As the light shines more brightly the shadows appear more pronounced.

With the Christ event the Kingdom of God has come. It is evidenced by Him casting out demons by the finger (=authority)/Spirit of God. Thus demons are exposed when they come close to Christ and the Spirit filled community.

I would suggest reading some work by George E Ladd on the Kingdom of God in order to get a more thorough understanding.

Another aspect is that the Old Testament texts do not have as a purpose to teach demonology. There are lots of stuff they are leaving out since it is of no value to the point the texts are trying to make. In the original context the authors wanted to teach the listeners (few people would read the texts before Gutenberg) about faithfulness to the Covenant between God and his people.

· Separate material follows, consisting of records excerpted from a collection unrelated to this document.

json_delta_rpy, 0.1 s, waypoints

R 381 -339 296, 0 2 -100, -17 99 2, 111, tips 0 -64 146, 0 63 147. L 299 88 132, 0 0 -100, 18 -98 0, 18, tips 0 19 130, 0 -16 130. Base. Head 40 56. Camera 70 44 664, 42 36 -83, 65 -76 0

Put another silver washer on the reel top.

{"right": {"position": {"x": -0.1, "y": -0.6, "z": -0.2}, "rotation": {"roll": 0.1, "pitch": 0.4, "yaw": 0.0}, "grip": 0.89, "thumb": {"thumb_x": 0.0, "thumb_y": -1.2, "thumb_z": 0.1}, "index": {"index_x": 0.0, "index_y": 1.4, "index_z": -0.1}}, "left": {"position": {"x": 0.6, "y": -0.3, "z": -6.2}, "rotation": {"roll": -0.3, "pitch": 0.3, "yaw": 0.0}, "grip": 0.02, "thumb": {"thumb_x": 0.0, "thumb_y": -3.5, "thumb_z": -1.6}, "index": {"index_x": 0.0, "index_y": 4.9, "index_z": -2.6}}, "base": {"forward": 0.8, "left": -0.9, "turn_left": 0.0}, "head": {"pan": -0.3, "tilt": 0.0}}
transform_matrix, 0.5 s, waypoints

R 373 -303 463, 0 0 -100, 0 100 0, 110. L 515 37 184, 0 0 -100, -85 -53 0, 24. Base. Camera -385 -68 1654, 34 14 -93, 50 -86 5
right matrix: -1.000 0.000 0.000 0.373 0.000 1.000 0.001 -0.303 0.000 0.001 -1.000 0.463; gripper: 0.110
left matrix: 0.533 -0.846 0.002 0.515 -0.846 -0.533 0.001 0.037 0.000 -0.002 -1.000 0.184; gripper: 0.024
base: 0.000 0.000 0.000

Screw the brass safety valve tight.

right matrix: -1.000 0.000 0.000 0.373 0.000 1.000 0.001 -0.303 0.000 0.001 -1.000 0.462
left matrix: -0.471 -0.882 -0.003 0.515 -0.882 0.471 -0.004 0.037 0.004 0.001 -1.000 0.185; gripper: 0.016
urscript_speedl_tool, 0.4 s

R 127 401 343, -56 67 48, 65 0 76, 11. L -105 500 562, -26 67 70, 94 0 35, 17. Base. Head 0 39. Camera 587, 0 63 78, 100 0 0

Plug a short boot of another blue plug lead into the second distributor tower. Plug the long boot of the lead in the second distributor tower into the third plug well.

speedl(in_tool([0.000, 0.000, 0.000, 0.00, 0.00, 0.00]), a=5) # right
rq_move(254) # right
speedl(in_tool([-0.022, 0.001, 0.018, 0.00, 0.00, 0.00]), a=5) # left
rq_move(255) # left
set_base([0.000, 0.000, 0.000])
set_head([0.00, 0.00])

And yet another aspect is that language itself had to evolve. The prophets spoke words that made sense to their original audience. That audience had no understanding of the Bible in its complete form. It was not until the inter-testamental period that there was a nomenclature available to speak about demons.

So instead of using technical terms, they are using symbolic language: "great waters" and other various descriptions of powers of chaos.

This also helps explain why Saul could be tormented by a spirit "from the Lord". The purpose of that text is not to teach the chain of command in the spiritual realm or the mechanism of abandonment. Fixating upon grammar, especially in a translation that can not do justice to the Hebrew text, is a sure way to miss the point of the text. "from the Lord" is not a terminus technicus.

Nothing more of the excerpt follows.